7. Instruction Optimization#

We use the term instruction optimization to refer to the problem of finding the task instructions that maximize some target metric (e.g., accuracy).

Note

We will work with an extremely small number of data instances here to show the general flow. We recommend using 100+ examples for train and test..

We start by initalizing things as before.

Hide code cell source
# %load -r 3:25 _init.py
import pathlib
import sammo
from sammo.runners import OpenAIChat
from sammo.base import Template, EvaluationScore
from sammo.components import Output, GenerateText, ForEach, Union
from sammo.extractors import ExtractRegex
from sammo.data import DataTable
import json
import requests
import os

if not "OPENAI_API_KEY" in os.environ:
    raise ValueError("Please set the environment variable OPENAI_API_KEY'.")

_ = sammo.setup_logger("WARNING")  # we're only interested in warnings for now

runner = OpenAIChat(
    model_id="gpt-3.5-turbo-16k",
    api_config={"api_key": os.getenv("OPENAI_API_KEY")},
    cache=os.getenv("CACHE_FILE", "cache.tsv"),
    timeout=30,
)
Hide code cell source
# %load -s load_data,accuracy _init.py
def load_data(
    url="https://github.com/google/BIG-bench/raw/main/bigbench/benchmark_tasks/implicatures/task.json",
):
    task = json.loads(requests.get(url).content)
    # convert label to single string
    for x in task["examples"]:
        x["output"] = max(x["target_scores"], key=x["target_scores"].get)

    return DataTable.from_records(
        task["examples"],
        input_fields="input",
        constants={"instructions": task["task_prefix"]},
    )


def accuracy(y_true: DataTable, y_pred: DataTable) -> EvaluationScore:
    y_true = y_true.outputs.normalized_values()
    y_pred = y_pred.outputs.normalized_values()
    n_correct = sum([y_p == y_t for y_p, y_t in zip(y_pred, y_true)])

    return EvaluationScore(n_correct / len(y_true))

7.1. Step 1: Defining the set of initial candidates#

Our plan is to use beam search with mutation operators to refine a set of initial candidates. Similar to using grid search previously, we can use the same syntax to define a parametric set of initial candidates.

7.1.1. Using Callables to bind static values#

A very common problem is that of having a set of static values, e.g., configuration or input datasets, that are needed in constructing a metaprompt.

To bind these static values, we recommend using callables. These are objects that behave like functions but can be initalized with the static values for the task.

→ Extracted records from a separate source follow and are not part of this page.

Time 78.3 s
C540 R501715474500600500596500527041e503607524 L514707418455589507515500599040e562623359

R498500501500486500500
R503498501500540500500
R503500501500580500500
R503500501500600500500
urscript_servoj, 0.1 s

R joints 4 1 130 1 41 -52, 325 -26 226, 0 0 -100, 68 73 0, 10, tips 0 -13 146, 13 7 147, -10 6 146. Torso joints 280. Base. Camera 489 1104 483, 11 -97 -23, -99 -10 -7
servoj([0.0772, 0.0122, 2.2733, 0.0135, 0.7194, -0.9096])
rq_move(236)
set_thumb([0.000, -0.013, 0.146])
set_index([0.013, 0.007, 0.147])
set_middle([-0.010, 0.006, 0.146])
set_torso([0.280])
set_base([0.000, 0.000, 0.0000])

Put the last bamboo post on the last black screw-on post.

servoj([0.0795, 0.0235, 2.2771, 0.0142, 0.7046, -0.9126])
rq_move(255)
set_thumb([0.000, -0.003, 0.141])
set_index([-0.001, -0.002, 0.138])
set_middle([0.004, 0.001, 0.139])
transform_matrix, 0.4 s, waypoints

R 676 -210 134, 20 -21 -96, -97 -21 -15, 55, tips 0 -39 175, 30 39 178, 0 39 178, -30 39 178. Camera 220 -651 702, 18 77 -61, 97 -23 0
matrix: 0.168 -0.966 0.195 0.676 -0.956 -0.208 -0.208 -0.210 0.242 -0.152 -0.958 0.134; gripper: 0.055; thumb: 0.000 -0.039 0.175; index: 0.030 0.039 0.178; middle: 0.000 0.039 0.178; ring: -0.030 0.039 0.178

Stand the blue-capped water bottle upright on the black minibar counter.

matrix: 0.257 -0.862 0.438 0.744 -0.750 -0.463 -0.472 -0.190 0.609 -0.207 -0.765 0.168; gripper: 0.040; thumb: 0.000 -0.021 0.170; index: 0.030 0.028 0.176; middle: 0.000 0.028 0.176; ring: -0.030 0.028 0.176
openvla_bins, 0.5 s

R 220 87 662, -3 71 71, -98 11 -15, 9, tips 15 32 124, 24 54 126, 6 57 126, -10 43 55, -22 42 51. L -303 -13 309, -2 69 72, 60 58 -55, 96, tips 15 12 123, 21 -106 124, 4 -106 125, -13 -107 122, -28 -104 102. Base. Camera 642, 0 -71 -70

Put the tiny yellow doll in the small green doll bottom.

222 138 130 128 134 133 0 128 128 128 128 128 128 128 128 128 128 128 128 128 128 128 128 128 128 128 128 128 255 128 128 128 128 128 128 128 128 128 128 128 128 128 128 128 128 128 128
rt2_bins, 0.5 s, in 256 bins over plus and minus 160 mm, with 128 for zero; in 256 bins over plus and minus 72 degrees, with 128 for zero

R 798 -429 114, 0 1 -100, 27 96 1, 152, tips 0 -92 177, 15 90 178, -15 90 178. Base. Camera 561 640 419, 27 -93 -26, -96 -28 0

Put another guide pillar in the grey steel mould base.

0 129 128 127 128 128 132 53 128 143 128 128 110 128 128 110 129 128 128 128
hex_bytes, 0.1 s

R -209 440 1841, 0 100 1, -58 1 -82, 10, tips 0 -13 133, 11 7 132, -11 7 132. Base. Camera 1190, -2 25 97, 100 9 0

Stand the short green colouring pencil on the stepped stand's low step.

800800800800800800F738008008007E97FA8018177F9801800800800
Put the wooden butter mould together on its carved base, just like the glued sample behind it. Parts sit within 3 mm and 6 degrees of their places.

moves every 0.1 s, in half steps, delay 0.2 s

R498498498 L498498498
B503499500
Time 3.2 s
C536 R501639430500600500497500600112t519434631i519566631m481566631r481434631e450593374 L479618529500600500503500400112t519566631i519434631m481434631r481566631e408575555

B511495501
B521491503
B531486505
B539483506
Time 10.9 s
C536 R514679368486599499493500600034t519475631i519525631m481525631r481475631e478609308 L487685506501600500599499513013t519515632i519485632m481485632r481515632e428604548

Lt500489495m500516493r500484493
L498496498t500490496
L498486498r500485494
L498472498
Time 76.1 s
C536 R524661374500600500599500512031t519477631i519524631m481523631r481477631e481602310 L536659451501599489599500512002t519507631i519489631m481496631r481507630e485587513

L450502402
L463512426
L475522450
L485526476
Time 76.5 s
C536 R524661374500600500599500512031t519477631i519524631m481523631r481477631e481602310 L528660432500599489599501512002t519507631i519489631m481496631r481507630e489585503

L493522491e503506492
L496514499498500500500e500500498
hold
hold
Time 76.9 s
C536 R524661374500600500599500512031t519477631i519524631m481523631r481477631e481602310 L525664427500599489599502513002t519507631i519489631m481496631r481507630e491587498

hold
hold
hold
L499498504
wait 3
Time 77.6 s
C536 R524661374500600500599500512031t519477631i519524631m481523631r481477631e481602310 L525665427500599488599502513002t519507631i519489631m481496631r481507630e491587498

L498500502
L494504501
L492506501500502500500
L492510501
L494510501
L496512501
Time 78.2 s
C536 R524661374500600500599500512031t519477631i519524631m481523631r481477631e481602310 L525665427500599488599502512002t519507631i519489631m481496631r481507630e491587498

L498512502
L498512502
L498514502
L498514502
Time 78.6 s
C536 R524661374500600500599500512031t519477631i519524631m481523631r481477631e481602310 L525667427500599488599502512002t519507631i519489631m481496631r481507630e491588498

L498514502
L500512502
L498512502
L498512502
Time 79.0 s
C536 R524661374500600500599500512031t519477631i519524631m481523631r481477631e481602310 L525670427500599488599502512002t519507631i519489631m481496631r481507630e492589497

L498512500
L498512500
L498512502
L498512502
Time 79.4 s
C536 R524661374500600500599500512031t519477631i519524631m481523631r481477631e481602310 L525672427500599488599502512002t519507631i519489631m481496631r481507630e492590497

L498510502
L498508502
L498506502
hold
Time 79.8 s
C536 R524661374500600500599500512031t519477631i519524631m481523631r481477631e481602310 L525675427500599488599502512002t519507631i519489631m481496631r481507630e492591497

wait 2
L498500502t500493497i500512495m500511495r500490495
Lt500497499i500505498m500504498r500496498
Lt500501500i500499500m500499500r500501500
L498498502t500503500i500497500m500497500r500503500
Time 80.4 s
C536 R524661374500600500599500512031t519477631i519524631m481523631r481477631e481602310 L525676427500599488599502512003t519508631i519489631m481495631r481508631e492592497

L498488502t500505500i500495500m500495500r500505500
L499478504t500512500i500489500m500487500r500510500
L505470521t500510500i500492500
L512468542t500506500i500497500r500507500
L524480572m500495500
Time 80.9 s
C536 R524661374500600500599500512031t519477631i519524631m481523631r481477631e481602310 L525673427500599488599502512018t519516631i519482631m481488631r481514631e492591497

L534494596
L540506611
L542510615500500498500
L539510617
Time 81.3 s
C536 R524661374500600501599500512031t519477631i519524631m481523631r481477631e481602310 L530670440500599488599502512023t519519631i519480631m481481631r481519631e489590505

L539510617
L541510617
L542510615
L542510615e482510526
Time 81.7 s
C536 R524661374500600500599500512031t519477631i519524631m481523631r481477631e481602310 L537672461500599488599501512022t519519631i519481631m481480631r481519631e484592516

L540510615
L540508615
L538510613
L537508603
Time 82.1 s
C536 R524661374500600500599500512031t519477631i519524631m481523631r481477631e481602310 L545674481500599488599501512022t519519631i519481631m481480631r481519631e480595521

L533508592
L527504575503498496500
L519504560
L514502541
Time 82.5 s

In essence, they behave like partially bound functions but offer a cleaner interface.

Below, we show how we can bind the training dataset to the search space object so we can use its values during the construction of the initial candidate space.

from sammo.instructions import MetaPrompt, Section, Paragraph, InputData
from sammo.dataformatters import PlainFormatter
from sammo.search_op import one_of

class InititialCandidates:
    def __init__(self, dtrain):
        self.dtrain = dtrain

    def __call__(self):
        example_formatter = PlainFormatter(
            all_labels=self.dtrain.outputs.unique(), orient="item"
        )

        labels = self.dtrain.outputs.unique()
        instructions = MetaPrompt(
            [
                Paragraph("Instructions: "),
                Paragraph(
                    one_of(
                        [
                            self.dtrain.constants["instructions"],
                            "",
                            "Find the best output label given the input.",
                            self.dtrain.constants["instructions"] * 2,
                        ]
                    ),
                    reference_id="instructions",
                ),
                Paragraph("\n"),
                Paragraph(
                    f"Output labels: {', '.join(labels)}\n" if len(labels) <= 10 else ""
                ),
                Paragraph(InputData()),
                Paragraph("Output: "),
            ],
            render_as="raw",
            data_formatter=example_formatter,
        )

        return Output(
            instructions.with_extractor("raise"),
            minibatch_size=1,
            on_error="empty_result",
        )

7.2. Step 2: Define a set of mutation operators#

In each step of the beam search, SAMMO will sample a set of mutation operators and apply them to the current set of active candidates (beams).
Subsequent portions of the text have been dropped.